Ross Sasamura, director of the city Department of Facility Maintenance, said crews from all eight of his district yards have spent the past week clearing out waterways.

“They’ve been out there, but again … mouths get plugged up again and the volume of water — our streams were just not made to handle the type of water we’re seeing nowadays,” Caldwell said. “I think climate change is contributing to it. You saw what happened in Hanalei.

“I mean, they get tons of water, but they couldn’t handle almost 50 inches in a 24-hour period. The entire valley became one giant stream, basically,” he continued. “Those kinds of events could occur here — maybe not to the same degree, but we’re just much drier than Kauai, so half that rain would have devastating impact.”

Sasamura said the Wailupe Stream flooding was the result of heavy localized rainfall coupled with the high tide. “If you already have your stream filled with (ocean) water from the tide, when you have all this other rainwater coming in, the capacity of that stream is not able to handle both things at the same time.”

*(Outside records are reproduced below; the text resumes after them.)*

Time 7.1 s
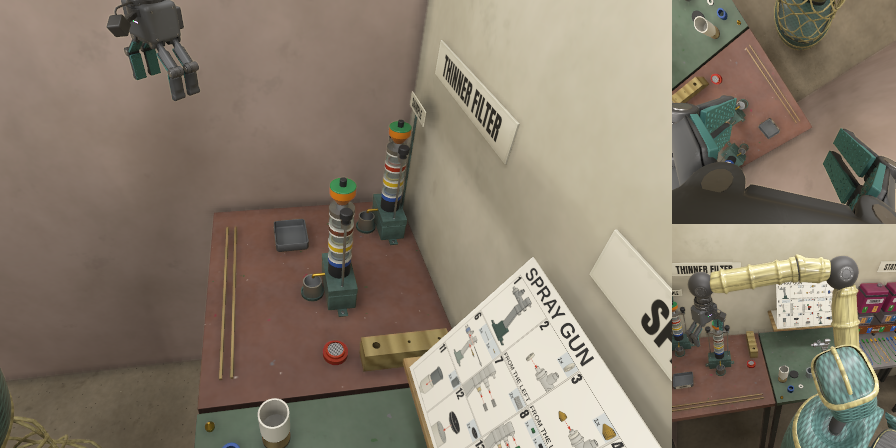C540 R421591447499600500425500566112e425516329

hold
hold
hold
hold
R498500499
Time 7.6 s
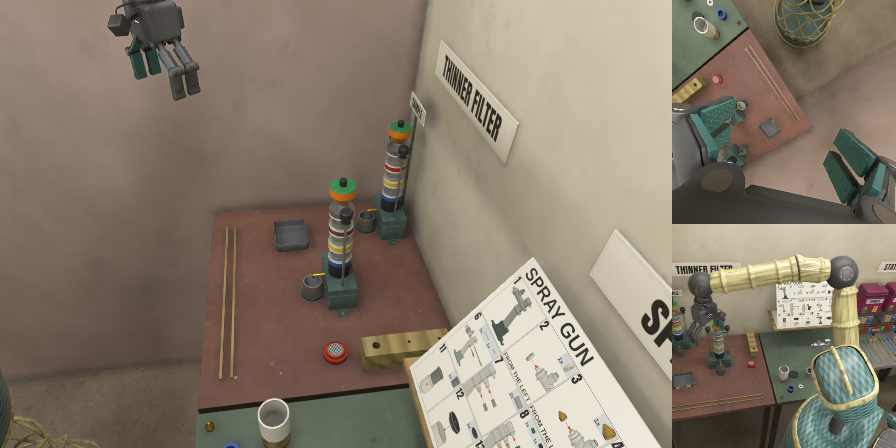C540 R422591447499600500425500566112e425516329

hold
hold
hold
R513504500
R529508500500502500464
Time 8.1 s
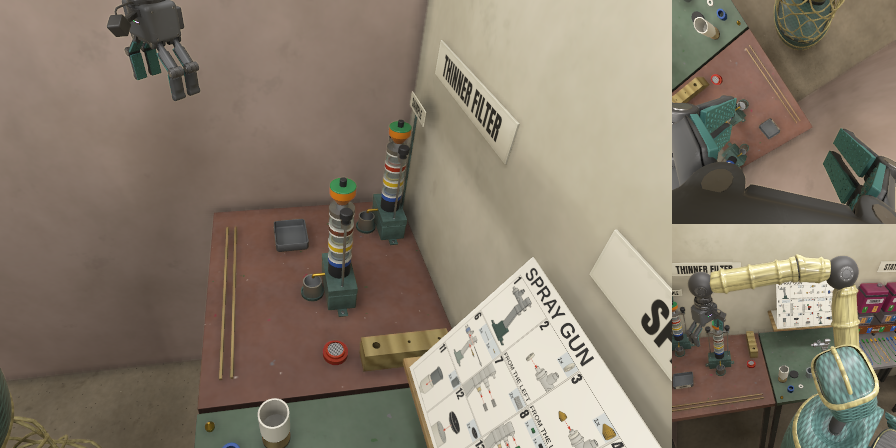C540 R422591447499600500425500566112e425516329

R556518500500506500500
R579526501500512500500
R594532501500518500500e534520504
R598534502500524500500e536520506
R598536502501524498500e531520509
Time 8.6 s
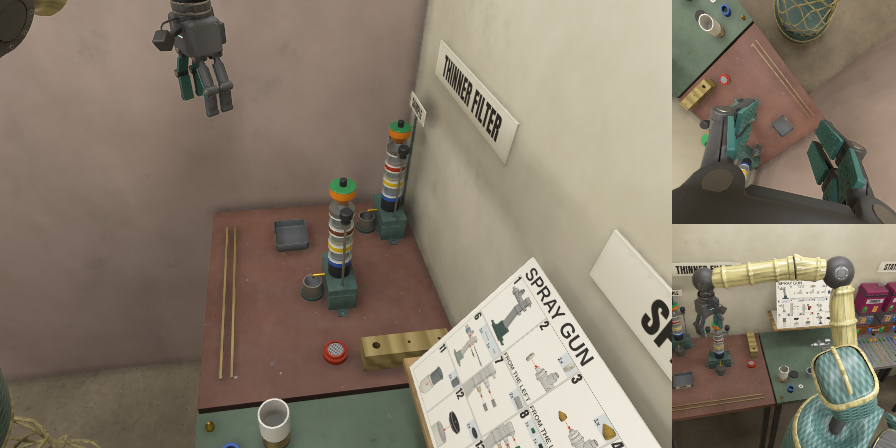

Caldwell said there are several other options, none of them good or cheap. “You either condemn the homes and widen the stream, which they wouldn’t be happy about, or you can build walls along the stream and control the flow, but you’d still have (Kalanianaole Highway) acting as a dam, so you’d have to raise the highway up higher,” he said.

Emergency Services Director Jim Howe said the high number of severe storms recently has taken its toll on North Shore beaches, and Olivia will only add to the erosion.

From Ehukai Beach to Rocky Point near Sunset Beach, “there’s almost no beach, and we have already seen, just during the summer, erosion to the point where there’s just no beach access. We also are seeing trees and bushes and stairwells collapsing onto the beach,” he said.

The direction of Olivia’s arrival coupled with an afternoon high tide means “it is very likely that we’re going to see some very strong erosive effects up there,” Howe said, adding that people should stay way from cliff areas that could collapse.



One evacuation shelter in Hawaii County opened Tuesday evening ahead of Tropical Storm Olivia:

>> Waimea Community Center, 65-1260 Kawaihae Road, Waimea


Seven evacuation shelters in Maui County opened Tuesday evening:

>> Lahaina Civic Center, 1840 Honoapiilani Highway, Lahaina

>> Maui High School, 660 Lono Ave., Kahului (pet-friendly)

>> Kihei Elementary School, 250 E. Lipoa St., Kihei (pet-friendly)

>> Kalama Intermediate School, 120 Makani Road, Makawao (pet-friendly)

>> Hana Elementary and High School, 4111 Hana Highway, Hana

>> Molokai High School, 2140 Farrington Ave., Hoolehua

>> Lanai Elementary and High School, 555 Fraser Ave., Lanai City


Eight evacuation shelters on Oahu opened Tuesday night:

>> Brigham Young University, 55-220 Kulanui St., Laie (pet-friendly)

>> Ewa Mahiko District Park, 91-1205 Renton Road, Ewa Beach (pet-friendly)

>> Kailua District Park, 21 S. Kainalu Drive, Kailua (pet-friendly)

>> Kalihi Valley District Park, 1911 Kamehameha IV Road, Honolulu (pet-friendly)

>> Kaneohe District Park, 45-660 Keaahala Road, Kaneohe

>> Manoa Valley District Park, 2721 Kaaipu Ave., Honolulu

>> Wahiawa District Park, 1129 Kilani Ave., Wahiawa

>> Waianae District Park, 85-601 Farrington Highway, Waianae

Officials urged the public to shelter in place or stay with friends and family outside of hazard areas if possible. Those who do opt to go to an evacuation shelter should bring food, water, bedding and emergency supplies. Those bringing pets to pet-friendly shelters should bring pet carriers or cages as well as food and water for their pets.